The gift accomplishes multiple goals, McGillivray said. It protects an area of high biodiversity, while adding public access so people can enjoy it. The land hosts several native plant communities such as sedge meadow and oak-aspen-red maple forest, he said. Situated at the foot of a geologic tunnel valley, the waters of Deep Lake stretch as much as 80 feet from the surface to the bottom. There are stands of majestic red and white pines.

The park will also connect to nearby trails such as the North Country Trail and Itasca-Heartland Connection Trail. It will also help link county land with a 2,560-acre parcel the trust hopes to eventually add to the Paul Bunyan State Forest.

McGillivray and Lohmeier said the campground will fill a need for visitors to Itasca State Park, about 15 miles away.

“Trying to get in there is almost impossible,” Lohmeier said. The new park, he said. “is another option for people.”

Minneapolis-based SRF Consulting Group is developing a campground master plan.

The campground will be set back from Deep Lake, Lohmeier said, and likely have separate areas for larger RVs, smaller campers and tents, spots near the lake and more primitive pack-in or canoe sites scattered around the lake’s edge. They may add some camper cabins, he said.

Some of the old Val Chatel buildings will have to come down, he said.

Rodney and Helen Peterson built the alpine-themed wonderland that first opened in the mid-1950s. Rodney was the artist, Helen the business mind and chef. Minnesota’s ski culture was more vibrant and less exclusive in those years, said their son, Jim Peterson, who lives with his wife, Sharon, and his mother, Helen, in Park Rapids. He recalled young people skiing there for $1 on “school night.”

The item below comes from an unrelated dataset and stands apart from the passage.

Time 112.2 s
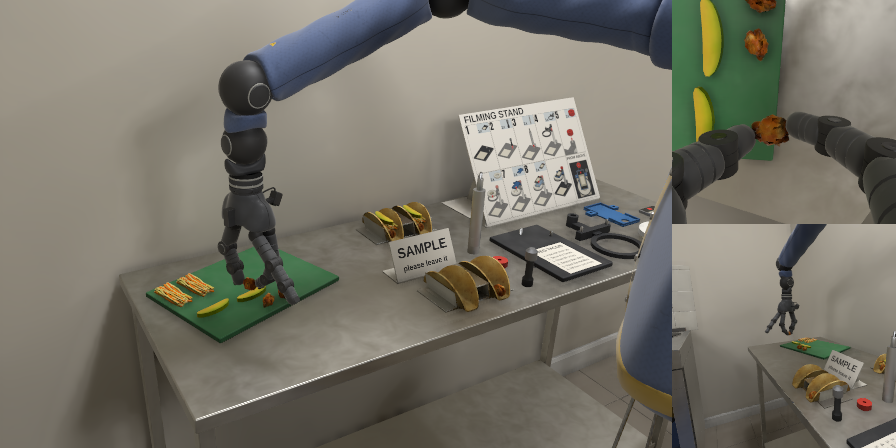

Yodeling music played in the gingerbread-trim lodge, which had some guest rooms, a stone fireplace in the lobby and a supper club upstairs.

A flock of goats wandered the grounds for a time.

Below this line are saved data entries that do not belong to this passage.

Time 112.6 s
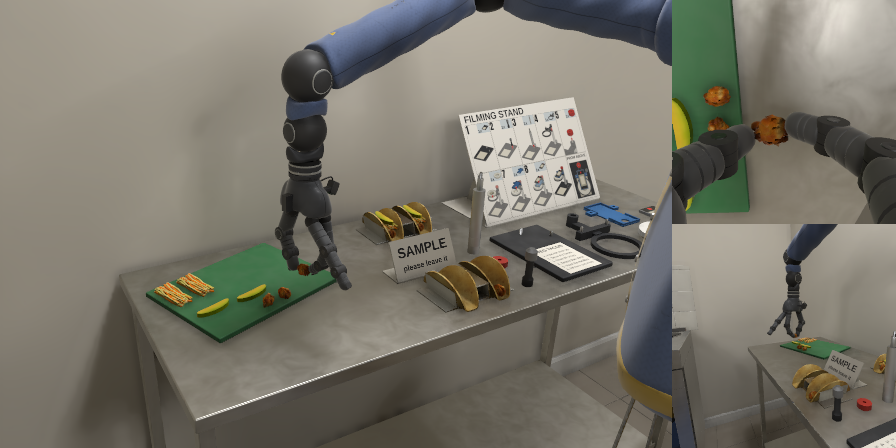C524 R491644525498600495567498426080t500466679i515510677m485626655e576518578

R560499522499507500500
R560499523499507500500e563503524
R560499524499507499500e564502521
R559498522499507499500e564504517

Both Sharon and Jim broke their legs skiing there, they said.

Val Chatel closed in the 1980s after Helen and Rodney went their separate ways. Jim said the land changed hands several times, and none of the business ventures that followed really panned out.

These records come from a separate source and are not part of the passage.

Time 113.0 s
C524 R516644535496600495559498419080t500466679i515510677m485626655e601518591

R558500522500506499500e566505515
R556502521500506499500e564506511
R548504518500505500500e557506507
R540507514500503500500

The family is thrilled that someone will be caring for the land that was such a foundation in their lives.

“There is quite a history there: Love, hate, birth, death, good times and very dark, bad times,” Sharon Peterson said. “All of it shifted out and manifested into a beautiful legacy, treasured by thousands. We are all so happy that the public will be allowed to enjoy it again.”

Still, the sale is somewhat bittersweet for Helen, she said.

“It bankrupted her,” she said, “and here now it’s selling for more than $1 million.”